Yes, if you are interested in the data science job market. After the trial period you will need to update your account by making the commitment payment. You can join three monthly and over 8 weekly trainings remotely once you make the commitment payment for free. Once you finish the first two week trainings you will recieve the details of a fixed weekly payments for the next stages in the offer if you got matched with any of our mentors.
No. You don’t owe PhillyTalent, or any mentors anything until you accept an official mentorship offer.
The PhillyTalent Income Share Agreement (ISA) is an agreement between you and a mentor once you finish your onboarding training and have passed all the requirements. The mentor invests time and expertise along with you by guiding you through a data competition aimed at developing your industry-critical skills and creating a strong portfolio. In return for this collaboration and mentorship, you agree to pay your mentor a small percentage of your first-year salary after you land a full-time job in a relevant field over the next 12 months.
Mentees’ technical backgrounds can vary quite a bit, depending on whether they’re recent graduates, or experienced software engineers looking for a career change. We also have a lot of applicants with limited work authorization and tight deadlines to land their job offer in both US, UK and few other countries. However, there are a few baseline skills that we expect any mentee to have and we ensure they are tested during PhillyTalent on-boarding process: they should be comfortable with Python, as well as basic data manipulation and model building libraries like Pandas and scikit-learn. We ask every candidate to sign up for our weekly trainings fif they have been away from coding for sometime. We ensure these skills are in place before assigning you to any data competition with an expert. Exceptions could be made if, for example, you have a candidate who is very experienced in Java or R, or one who is targeting certain kinds of data analytics positions that aren’t as coding-heavy.
Yes. That’s the key metric for us to improve. We’ll connect you to our network of partners through data competitions, monthly events and weekly trainings and we provide services like interview prep and technical profile review that directly help you with you job search. We expect a minimum of two screen calls from every candidate once you start your work with a mentor.
We track the quality and number of your job applications.
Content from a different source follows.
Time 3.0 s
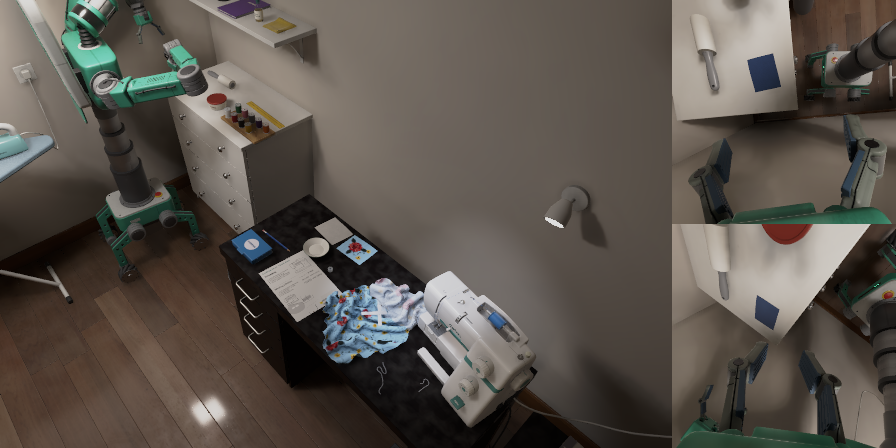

During the first six days one of our lead mentors will work on several key topics in your job search. Once you matched with a mentor and started building your portfolio we track our candidates performance through forms. We match these information with other public accounts from our candidates such as GitHub, LinkedIn, Kaggle and other platforms.
We understand that not all talents are created equal. And some may have less time available to hone a new skill set but might have more working experience which will help them to recieve more interviews. Some candidates are fast learners and some are big-picture leaners where they need more information but eventually could be more creative learners. That’s why we don’t charge by the hour and we don’t send our applicants tutorials after tutorials. Not every one has time to do new homeworks. We give you guidelines for situations that you are absolutely in the dark but we’ve found out most of the time that’s not necessary. The competitions have clear creteria, we expent our applicants to grow and improve with the rankings. We use GitHub we easily let us track their work to do the last “commit” and we do have weekly checklists once an applicant starts on a competition.
If you aren’t sure where to start that is why we have created an on-boarding stage which we call ModuleZero. We have daily checklists along with a controlled daily workflows and technlogy road maps that will help you start building and curating all your profiles. For all these, we have checklists and evaluation forms that a lead mentor will go over with you on a daily basis for two weeks.